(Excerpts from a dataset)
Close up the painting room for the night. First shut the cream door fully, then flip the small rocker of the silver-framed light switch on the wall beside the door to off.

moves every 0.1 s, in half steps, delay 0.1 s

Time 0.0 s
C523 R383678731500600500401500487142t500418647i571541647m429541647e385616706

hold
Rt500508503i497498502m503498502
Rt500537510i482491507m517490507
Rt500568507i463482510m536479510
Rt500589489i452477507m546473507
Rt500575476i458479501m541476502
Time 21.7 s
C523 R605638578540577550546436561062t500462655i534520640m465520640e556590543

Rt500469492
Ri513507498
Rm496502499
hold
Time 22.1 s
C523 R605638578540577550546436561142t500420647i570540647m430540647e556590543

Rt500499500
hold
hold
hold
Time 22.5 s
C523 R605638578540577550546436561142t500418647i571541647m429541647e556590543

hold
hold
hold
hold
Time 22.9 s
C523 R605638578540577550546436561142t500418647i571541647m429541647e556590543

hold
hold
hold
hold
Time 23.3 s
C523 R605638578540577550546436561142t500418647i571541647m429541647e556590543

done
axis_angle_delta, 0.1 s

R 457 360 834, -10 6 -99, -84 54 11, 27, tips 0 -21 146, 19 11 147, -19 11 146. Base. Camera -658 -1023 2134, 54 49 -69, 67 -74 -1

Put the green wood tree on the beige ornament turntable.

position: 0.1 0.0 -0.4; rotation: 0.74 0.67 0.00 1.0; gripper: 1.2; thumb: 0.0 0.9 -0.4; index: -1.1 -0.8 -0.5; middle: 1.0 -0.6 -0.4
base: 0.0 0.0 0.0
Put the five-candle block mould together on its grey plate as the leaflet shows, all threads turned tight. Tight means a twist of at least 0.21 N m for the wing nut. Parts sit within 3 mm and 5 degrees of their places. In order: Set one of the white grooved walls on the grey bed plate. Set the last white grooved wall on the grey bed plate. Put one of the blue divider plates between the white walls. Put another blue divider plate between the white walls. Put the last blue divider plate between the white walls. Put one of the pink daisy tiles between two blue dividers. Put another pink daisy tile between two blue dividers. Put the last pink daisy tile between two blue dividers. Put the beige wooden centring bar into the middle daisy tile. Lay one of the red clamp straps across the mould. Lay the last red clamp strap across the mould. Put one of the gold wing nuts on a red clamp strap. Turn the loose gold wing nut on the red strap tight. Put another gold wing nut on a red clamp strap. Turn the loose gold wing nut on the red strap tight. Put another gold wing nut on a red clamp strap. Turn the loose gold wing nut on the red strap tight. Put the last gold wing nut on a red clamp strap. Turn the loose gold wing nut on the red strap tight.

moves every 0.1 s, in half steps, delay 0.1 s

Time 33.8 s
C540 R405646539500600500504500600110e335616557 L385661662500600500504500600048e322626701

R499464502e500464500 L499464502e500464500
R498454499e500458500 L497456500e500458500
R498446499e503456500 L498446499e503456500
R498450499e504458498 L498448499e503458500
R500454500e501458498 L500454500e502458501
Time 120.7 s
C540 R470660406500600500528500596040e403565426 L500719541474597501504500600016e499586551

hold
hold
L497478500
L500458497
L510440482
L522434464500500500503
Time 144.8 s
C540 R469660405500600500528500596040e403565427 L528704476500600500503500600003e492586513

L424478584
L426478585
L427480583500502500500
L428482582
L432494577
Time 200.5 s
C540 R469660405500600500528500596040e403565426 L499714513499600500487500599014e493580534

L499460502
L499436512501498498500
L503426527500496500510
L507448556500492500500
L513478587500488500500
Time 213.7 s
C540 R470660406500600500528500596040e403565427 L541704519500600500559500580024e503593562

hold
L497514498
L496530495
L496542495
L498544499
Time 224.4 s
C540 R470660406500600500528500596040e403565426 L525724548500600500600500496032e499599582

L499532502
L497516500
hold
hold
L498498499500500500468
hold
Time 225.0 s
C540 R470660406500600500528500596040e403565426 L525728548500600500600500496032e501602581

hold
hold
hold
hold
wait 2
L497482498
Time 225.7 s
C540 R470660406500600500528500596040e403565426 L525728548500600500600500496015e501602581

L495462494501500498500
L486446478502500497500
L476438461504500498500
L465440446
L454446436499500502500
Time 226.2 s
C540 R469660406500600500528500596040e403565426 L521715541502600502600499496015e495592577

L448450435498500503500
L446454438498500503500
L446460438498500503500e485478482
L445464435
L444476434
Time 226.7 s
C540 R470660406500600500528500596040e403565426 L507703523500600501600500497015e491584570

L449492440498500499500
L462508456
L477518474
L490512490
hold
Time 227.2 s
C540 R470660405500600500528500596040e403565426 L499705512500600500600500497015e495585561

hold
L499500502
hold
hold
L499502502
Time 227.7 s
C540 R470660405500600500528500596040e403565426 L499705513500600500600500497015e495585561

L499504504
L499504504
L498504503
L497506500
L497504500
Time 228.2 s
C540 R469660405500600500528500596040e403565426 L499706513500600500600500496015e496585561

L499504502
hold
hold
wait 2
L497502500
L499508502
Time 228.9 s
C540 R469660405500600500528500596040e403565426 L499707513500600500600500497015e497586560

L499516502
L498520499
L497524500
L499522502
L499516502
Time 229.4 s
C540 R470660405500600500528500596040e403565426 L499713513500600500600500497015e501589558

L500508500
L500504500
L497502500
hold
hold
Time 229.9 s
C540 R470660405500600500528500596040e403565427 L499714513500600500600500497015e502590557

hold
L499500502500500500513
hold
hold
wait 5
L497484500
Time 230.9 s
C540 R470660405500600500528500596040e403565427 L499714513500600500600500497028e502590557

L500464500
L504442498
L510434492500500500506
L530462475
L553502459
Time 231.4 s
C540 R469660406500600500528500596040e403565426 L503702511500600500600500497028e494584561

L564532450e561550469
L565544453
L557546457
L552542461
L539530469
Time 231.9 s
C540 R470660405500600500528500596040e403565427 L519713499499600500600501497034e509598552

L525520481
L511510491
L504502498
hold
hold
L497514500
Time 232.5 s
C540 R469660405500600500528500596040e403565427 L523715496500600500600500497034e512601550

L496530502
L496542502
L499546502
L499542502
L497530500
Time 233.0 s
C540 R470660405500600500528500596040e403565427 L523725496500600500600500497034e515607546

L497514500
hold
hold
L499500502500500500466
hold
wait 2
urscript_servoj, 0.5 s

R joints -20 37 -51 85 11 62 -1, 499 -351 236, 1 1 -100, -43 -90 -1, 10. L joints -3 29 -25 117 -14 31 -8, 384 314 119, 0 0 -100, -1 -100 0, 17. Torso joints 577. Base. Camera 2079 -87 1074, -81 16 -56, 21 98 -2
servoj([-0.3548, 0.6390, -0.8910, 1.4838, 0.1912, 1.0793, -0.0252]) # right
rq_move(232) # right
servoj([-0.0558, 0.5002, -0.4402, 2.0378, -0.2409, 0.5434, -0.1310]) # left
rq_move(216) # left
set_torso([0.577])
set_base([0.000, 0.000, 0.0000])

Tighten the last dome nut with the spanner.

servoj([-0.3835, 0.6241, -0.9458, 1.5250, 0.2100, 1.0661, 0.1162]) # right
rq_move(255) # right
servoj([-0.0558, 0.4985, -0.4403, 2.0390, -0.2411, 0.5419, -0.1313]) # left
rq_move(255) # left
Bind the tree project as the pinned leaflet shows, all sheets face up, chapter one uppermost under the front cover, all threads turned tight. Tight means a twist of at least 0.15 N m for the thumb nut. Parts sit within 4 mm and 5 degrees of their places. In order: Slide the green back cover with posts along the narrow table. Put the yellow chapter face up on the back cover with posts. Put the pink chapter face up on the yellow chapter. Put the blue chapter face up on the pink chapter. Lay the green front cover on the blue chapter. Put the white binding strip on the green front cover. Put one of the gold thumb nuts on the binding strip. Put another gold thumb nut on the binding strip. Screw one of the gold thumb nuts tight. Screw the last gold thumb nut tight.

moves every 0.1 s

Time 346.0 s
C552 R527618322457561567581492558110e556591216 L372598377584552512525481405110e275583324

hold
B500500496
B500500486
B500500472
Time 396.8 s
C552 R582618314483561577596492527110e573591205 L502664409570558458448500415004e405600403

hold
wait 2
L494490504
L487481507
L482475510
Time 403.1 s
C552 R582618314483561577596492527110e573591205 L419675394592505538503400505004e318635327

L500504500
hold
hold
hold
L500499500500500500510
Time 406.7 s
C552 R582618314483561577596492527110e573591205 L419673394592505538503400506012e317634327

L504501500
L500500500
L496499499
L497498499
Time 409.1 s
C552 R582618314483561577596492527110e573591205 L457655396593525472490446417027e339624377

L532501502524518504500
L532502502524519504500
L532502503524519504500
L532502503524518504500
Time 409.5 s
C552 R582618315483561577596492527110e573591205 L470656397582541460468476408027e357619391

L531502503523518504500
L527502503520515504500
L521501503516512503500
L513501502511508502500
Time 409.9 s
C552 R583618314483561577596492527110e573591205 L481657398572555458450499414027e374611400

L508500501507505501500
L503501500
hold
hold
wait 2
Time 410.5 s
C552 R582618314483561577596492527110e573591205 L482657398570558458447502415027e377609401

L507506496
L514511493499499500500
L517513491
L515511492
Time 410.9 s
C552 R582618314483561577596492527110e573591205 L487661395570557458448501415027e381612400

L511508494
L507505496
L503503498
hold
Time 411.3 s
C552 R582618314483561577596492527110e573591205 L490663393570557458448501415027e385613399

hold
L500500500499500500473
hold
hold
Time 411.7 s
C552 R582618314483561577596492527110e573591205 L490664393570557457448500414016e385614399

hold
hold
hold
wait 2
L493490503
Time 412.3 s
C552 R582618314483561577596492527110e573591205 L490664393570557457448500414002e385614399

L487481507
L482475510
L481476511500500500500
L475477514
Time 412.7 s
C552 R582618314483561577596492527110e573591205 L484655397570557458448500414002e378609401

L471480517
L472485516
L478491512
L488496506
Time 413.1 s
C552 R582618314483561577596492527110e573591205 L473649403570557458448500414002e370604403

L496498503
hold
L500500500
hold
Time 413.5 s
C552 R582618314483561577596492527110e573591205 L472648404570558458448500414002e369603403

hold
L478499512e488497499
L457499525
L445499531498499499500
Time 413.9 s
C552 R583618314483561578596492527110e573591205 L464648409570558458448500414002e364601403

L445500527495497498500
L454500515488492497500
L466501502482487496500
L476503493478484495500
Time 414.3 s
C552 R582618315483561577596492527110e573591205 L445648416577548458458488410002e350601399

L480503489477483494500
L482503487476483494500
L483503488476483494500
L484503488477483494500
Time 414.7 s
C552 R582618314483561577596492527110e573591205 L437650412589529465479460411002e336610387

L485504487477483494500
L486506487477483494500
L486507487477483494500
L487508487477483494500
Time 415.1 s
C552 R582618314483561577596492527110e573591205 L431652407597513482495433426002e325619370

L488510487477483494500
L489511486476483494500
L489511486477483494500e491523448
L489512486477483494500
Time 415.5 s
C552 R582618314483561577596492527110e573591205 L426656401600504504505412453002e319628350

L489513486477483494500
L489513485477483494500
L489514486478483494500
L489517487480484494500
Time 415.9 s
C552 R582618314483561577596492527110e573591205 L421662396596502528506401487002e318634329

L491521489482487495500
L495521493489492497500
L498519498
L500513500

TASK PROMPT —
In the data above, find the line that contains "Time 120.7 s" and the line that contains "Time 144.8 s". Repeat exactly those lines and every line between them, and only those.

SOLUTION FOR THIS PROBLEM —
Time 120.7 s
C540 R470660406500600500528500596040e403565426 L500719541474597501504500600016e499586551

hold
hold
L497478500
L500458497
L510440482
L522434464500500500503
Time 144.8 s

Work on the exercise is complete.